The FBI kept careful tabs on the protesters through a network of informers, who tracked Kerry's movements. The FBI records help to disprove a long-standing claim by Kerry that he resigned from the VVAW leadership in the summer of 1971, before the organization began to flirt with proposals for radical civil disobedience and even violence.

The FBI records show that Kerry was present for a particularly contentious meeting in Kansas City, Mo., in November 1971, at which plans were discussed for the assassination or kidnapping of government officials or the takeover of the Statue of Liberty. The proposal was overwhelmingly voted down, and the files record that Kerry wanted VVAW "to stay strictly non-violent." According to the FBI files, he resigned from the organization in Kansas City after an angry showdown with radicals led by a firebrand named Al Hubbard.

Told about the FBI records earlier this year, Kerry said through a spokesman that he now accepted he must have been in Kansas City for the November meeting while continuing to insist that he had "no personal recollection" of the contentious debate. Many people associated with VVAW find this difficult to believe.

"There was no way he would have forgotten about being in Kansas City," said Nicosia, who is generally sympathetic to Kerry.
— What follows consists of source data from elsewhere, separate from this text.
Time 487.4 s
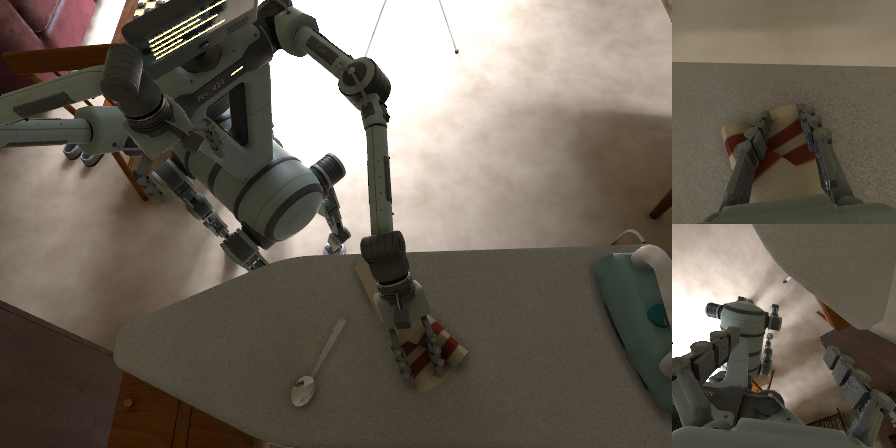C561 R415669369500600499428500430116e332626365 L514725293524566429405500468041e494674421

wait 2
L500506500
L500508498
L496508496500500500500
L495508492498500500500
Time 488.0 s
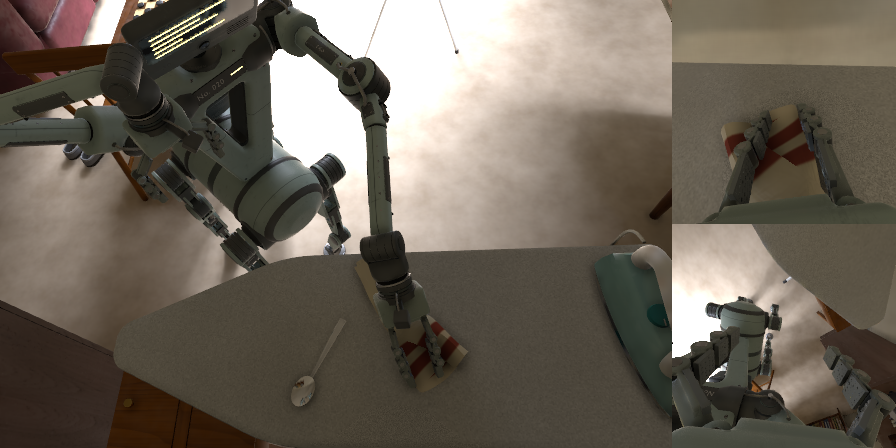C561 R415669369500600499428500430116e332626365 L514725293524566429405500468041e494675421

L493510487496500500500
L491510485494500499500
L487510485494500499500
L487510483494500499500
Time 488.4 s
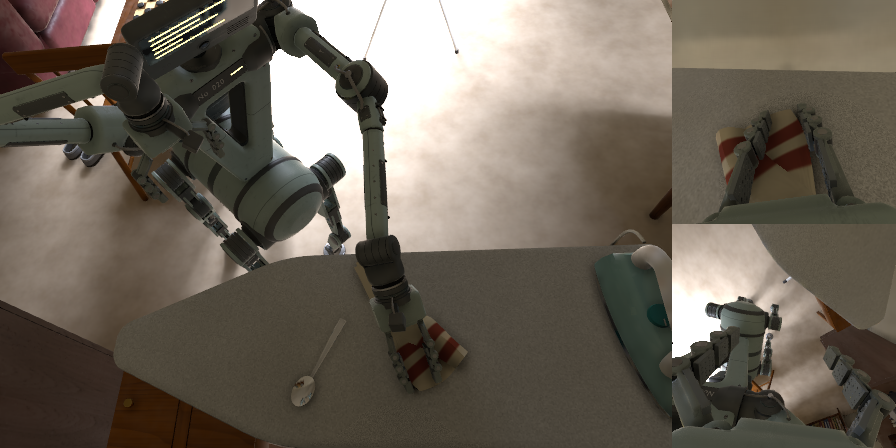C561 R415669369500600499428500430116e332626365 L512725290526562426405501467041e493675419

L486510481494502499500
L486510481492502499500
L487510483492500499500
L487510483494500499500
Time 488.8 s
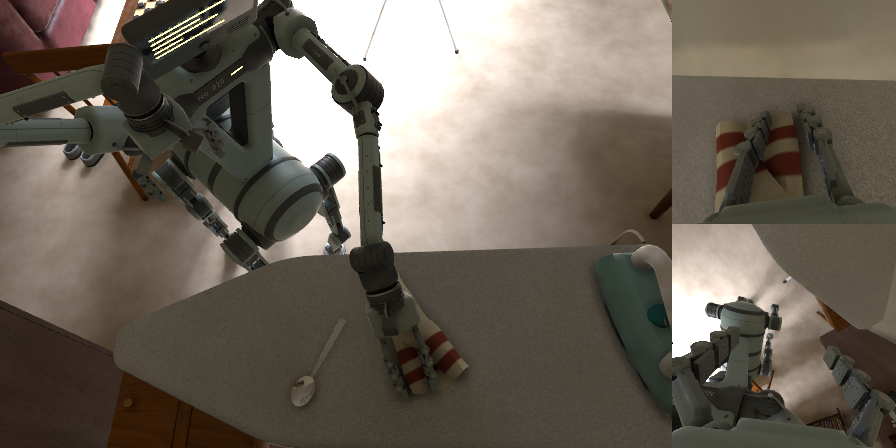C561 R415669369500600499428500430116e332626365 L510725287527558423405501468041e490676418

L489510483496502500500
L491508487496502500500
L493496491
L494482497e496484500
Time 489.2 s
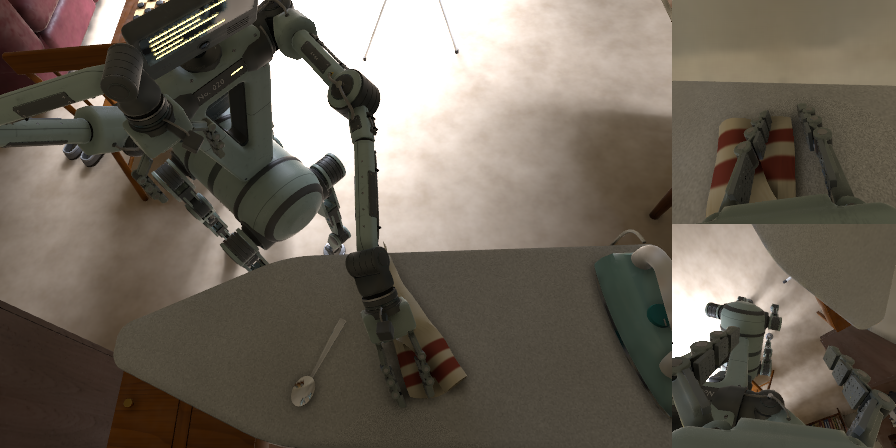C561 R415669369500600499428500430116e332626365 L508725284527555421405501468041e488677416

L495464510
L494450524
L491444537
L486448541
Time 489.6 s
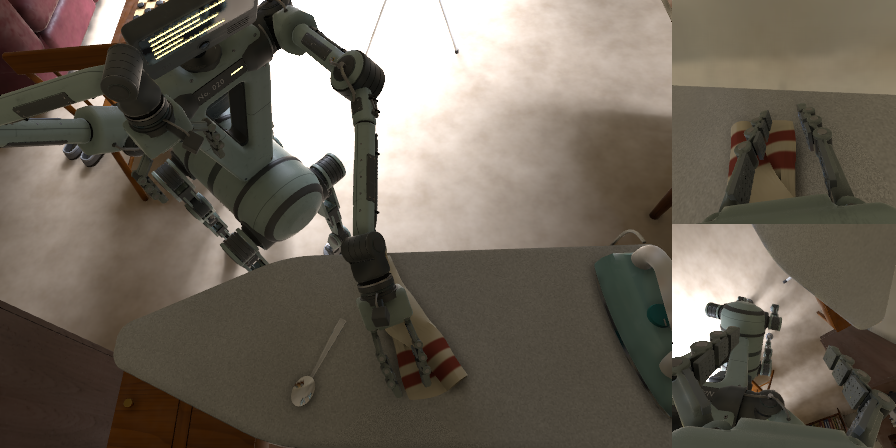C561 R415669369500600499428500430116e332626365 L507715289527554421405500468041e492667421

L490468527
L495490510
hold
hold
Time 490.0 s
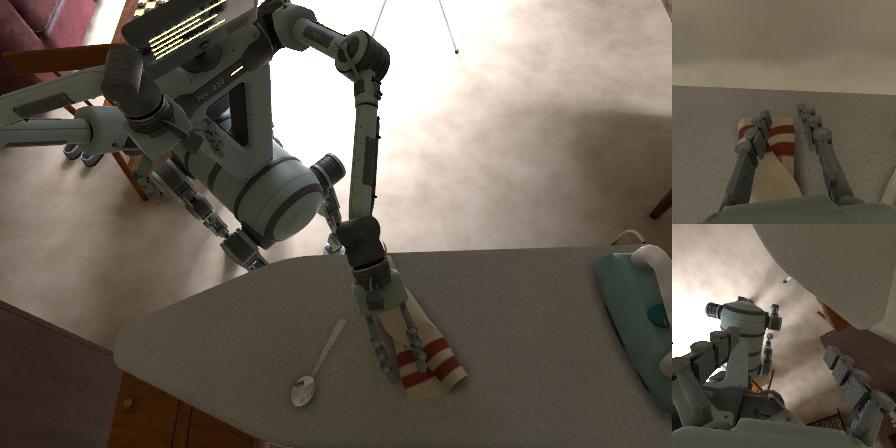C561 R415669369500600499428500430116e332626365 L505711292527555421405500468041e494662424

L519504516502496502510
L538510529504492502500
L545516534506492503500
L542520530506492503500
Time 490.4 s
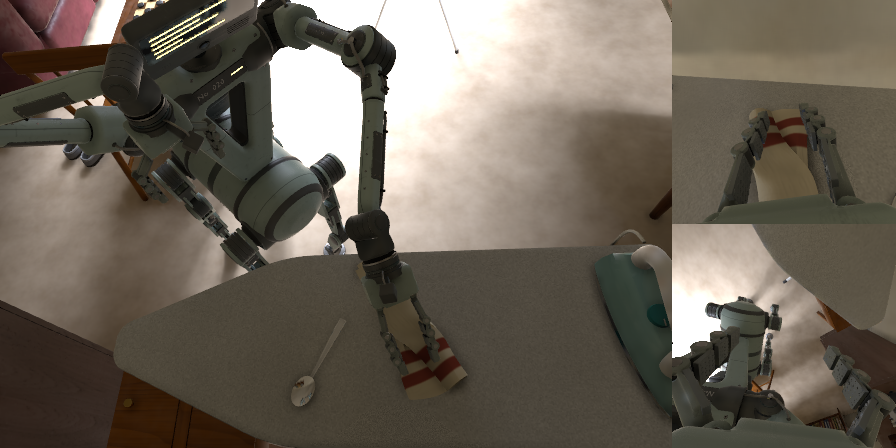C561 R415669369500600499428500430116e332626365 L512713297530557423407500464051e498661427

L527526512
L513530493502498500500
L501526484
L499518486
Former VVAW Kansas state coordinator John Musgrave, who served with the Marines in Vietnam, expressed extreme doubt about Kerry's stated recollection. "He had a tremendous confrontation with Hubbard at that meeting. How can he claim not to have any memory of it?"

"These meetings were chaotic, confused and very noisy," countered John Hurley, director of the Veterans for Kerry movement, which claims a membership of 300,000. According to Hurley, it was easy to confuse one meeting with another as Kerry was "flying all over the country from one college campus to another."

More than three decades later, the anti-Vietnam War movement remains split between "top-downers" and "bottom-uppers." Many VVAW members interpret Kerry's answers to Russert as a signal that he has moved away from his youthful ideals. But they are divided over whether this is a tactical concession or a deeper political betrayal.

"He doesn't have the same courage of his convictions he had back then," said Musgrave, referring to Kerry's appearance before the Senate Foreign Relations Committee. "When he gave that speech, he spoke for all of us. He should either stand up for it, or explain why he no longer agrees with it. He is doing neither, as far as I can see."

"The John Kerry of 2004 is not the same as the John Kerry of 1971," said David Cline, a southern VVAW organizer. "I think he was more truthful in 1971. Having said that, I know who I want to be president. The sad reality of American politics is that any candidate has to go for the center."

Researcher Lucy Shackelford contributed to this report.